Старуха вздернула костяной подбородок.
– Не забывай, Теодор, я урожденная Витценгоф, мы в родстве с Бисмарками… Мой бедный муж и твой отец привез меня сюда шестьдесят лет назад. «Кляйнхен, мы будем очень богатеть», – говорил он… Мой бедный муж – его обманули и обобрали, он умер в нищете, вспоминая родной Пупенау… «Ах, зачем я покинул фатерлянд и приехал в эту ужасную грубую страну?» – таковы были его подлинные слова перед смертью. – Она повернулась. – Теодор, предложи молодому человеку бокал настоящего рейнвейна.
С несчастным видом доктор Гертвиг открыл инкрустированный шкафчик, внутри которого блеснуло стекло.
– Не беспокойтесь, гнедиге фрау, – растерянно сказал студент.
– Слава богу, в этом доме еще найдется настоящий рейнвейн, – сказала старуха. – Теодор пошел по стопам своего бедного отца. Представьте: является нищий русский учитель, и Теодор бесплатно лечит его, приходят пьяные русские мужики, и Теодор дает им денег…
– Ах, муттер…
– Кто сказал, что нужно лечить нищих? Он хочет, чтобы я пошла в церковь и стояла с протянутой рукой: «Подайте урожденной Витценгоф…» О! Это будет грустная мизансцена…

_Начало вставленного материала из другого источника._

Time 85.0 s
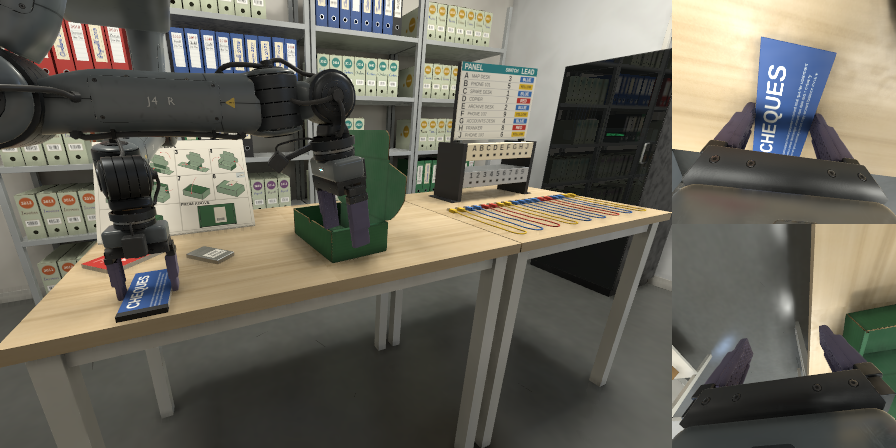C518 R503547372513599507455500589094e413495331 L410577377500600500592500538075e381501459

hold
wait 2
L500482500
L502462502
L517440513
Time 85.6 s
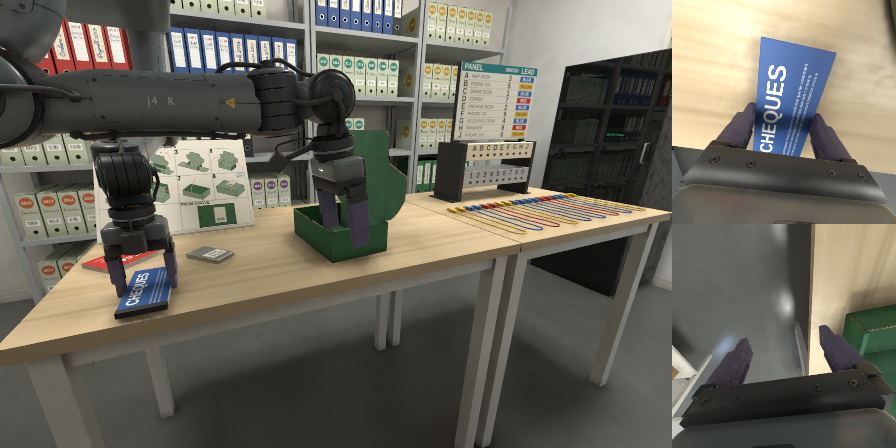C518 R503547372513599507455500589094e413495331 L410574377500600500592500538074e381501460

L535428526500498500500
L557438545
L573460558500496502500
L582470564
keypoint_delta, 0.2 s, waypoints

Доктор Гертвиг незаметно, но энергично кивал студенту:
– Уходите.
– У вас прекрасное вино, гнедиге фрау, – послушно кланяясь, сказал студент.

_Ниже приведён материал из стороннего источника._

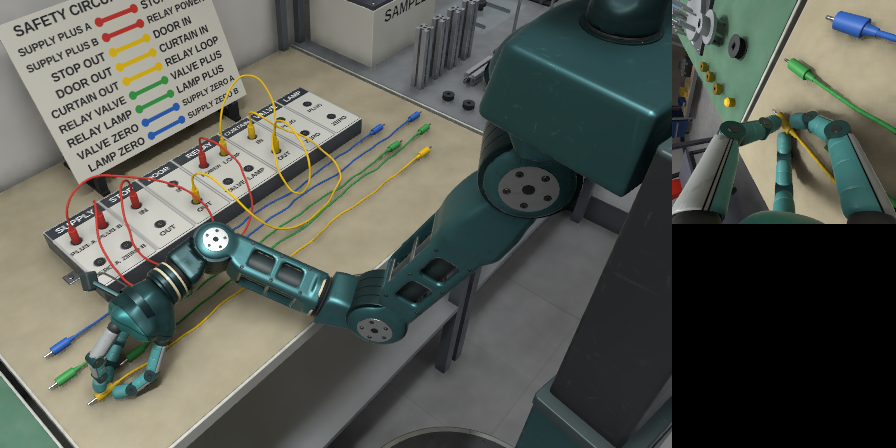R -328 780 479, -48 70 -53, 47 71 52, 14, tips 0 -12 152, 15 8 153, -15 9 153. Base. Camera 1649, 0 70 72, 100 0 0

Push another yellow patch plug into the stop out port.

Где-то в черноте коридора кашлянули басом, и тут же, бухая сапогами, в комнату ввалились четверо жандармов во главе с ротмистром, как оса, затянутым ремнями.
– Па-апрошу не двигаться, – сказал ротмистр.
Из-за спины его, прижимая к груди облезлый малахай, выбрался Абдулка и боязливо указал черным пальцем.
– Вот этот, начальника… в фуражке… Говорил – домой пусти, старика резать буду, бабу резать буду… Деньга мне обещай, сто рублен… Абдулка денег не взял, Абдулка честный…
– Ладно, ладно, оставь себе, – брезгливо сказал ротмистр. Перекатил на студента черные бусины глаз.
– Моя фамилия Берг, – скучно сказал студент. – Фон Берг. Вот мои документы.
Ротмистр смотрел на него еще какую-то секунду и вдруг расплылся в широчайшей улыбке.
– Батюшки-светы, Александр Иванович! Какими судьбами? А мы-то вас ищем…
– Не имею чести, – очень холодно возразил студент.
Ротмистр даже руками развел:
– Ну какой же вы, голубчик мой, фон Берг? Стыдно слушать. Денисов Александр Иванович, член запрещенной Российской социал-демократической партии, – эти слова ротмистр выговорил отчетливо и с особенным удовольствием. – Были сосланы в Пелым, потом бежали, я же допрашивал вас в пятнадцатом году, неужели не помните?